Being an Indian female, I was sort of under the impression that life ended at the old age of 30 when you had to get married and have kids. Then, as I grew older, I decided that life didn’t necessarily end after you got married, but when you had kids you were basically a slave to them, so you could kiss all your dreams good bye. But I figured by that point you didn’t have any dreams anyway so it’s fine. Ha.
Which is all really strange, because I realized that my whole perception of the world was binary. Or at least in boxes with clear beginnings, middles, and ends. It’s funny, I spent so much of college wishing I was more engineering like (because honestly, I was terrible at it) and now I realize that I am plenty engineering like. It helps when you’re trying to dissect business problems, or problems in general- because yes, you need to define boundaries, figure out the problem, and architect a solution, but for your actual life, this philosophy, when taken to the extreme, is more detrimental than not. I think.

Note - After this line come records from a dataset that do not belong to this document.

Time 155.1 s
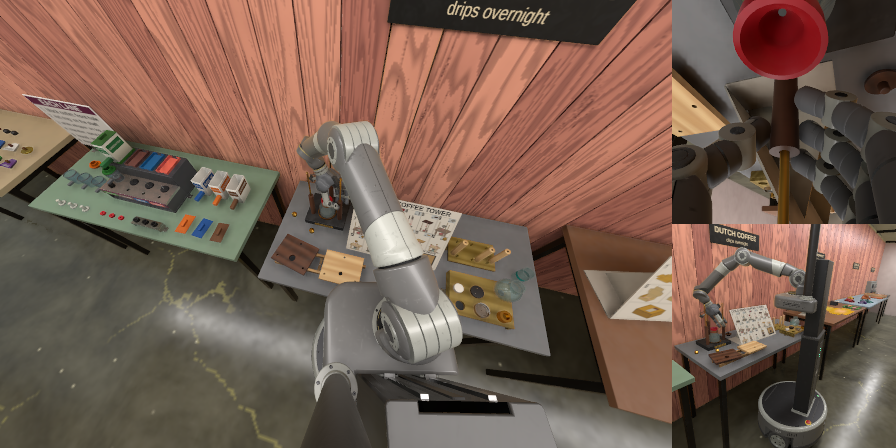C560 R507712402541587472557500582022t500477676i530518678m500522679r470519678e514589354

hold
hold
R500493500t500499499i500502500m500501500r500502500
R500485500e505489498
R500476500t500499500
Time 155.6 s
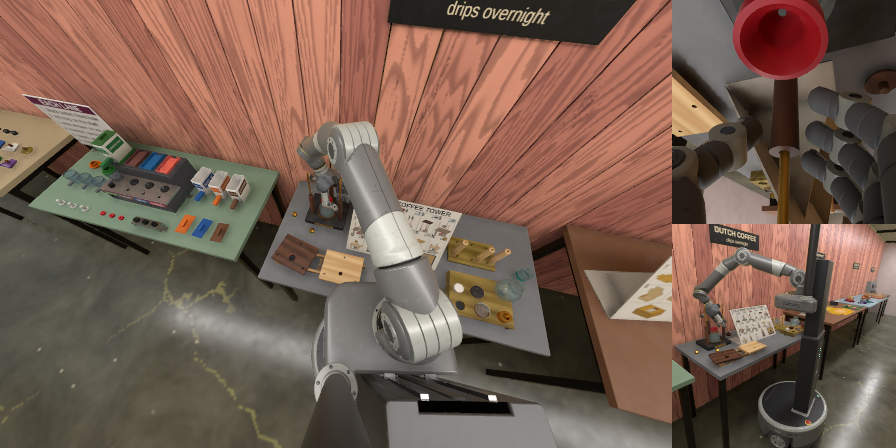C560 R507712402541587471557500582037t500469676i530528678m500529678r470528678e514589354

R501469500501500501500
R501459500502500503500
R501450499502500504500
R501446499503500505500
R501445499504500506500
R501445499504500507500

Being in London, I realize that I want to come back here for extended periods of time. Being in India, I realize I want to be there too. And being in the US, I realize I want to spend time there as well. Maybe if I visit Paris, I’ll feel that way too, who knows (I have this weird obsession with Paris, and the more people tell me how horrid and dirty it is, the more I really want to go- yes I’m just weird like that). And I was thinking to myself, jesus, how am I supposed to pick where I live or what I’m supposed to be in life, or who I spend the rest of my life with, or anything important like that? And then I just asked myself- why? Why does it have to be this or that? Why does it have to fit this mould that I have seen others follow? Because so much of my life has been so unconventional anyway, why would I be under the assumption that I’d have to pick doing this OR that? Yes, I understand the reality that we only have 24 hours in the day, and our life is finite, and we will be unhappy if we try to do to many things and don’t do it well, but at the same time, there is so much between THIS and THAT, I think it’s really worth exploring the in betweens. Really exploring that empty space between here and there. Because I think that space is incredibly vast, way bigger than we think.

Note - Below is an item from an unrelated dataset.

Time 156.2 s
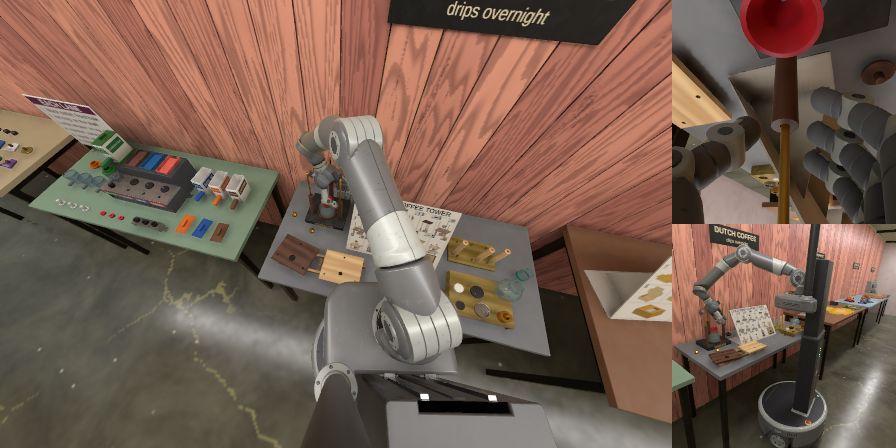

I’ve never had a problem coloring out of the lines, but the problem was that there was a box and I was always aware that there was a box I was not coloring in. So I always thought of my life in terms of how badly out of the lines I was coloring. It was always measured by this finite thing.
But maybe that’s the wrong way of looking at it. What if you get rid of the idea of lines and boxes, and just think of coloring, not in relation to anything in particular, but just for the sake of coloring, wherever you feel like coloring. Mostly because it feels like the right thing to do.
Which pretty much means you won’t know what your picture will look like beforehand, which is pretty scary, I must admit, but it’s probably a better way of living. And chances are, you’ll turn out with a way better painting.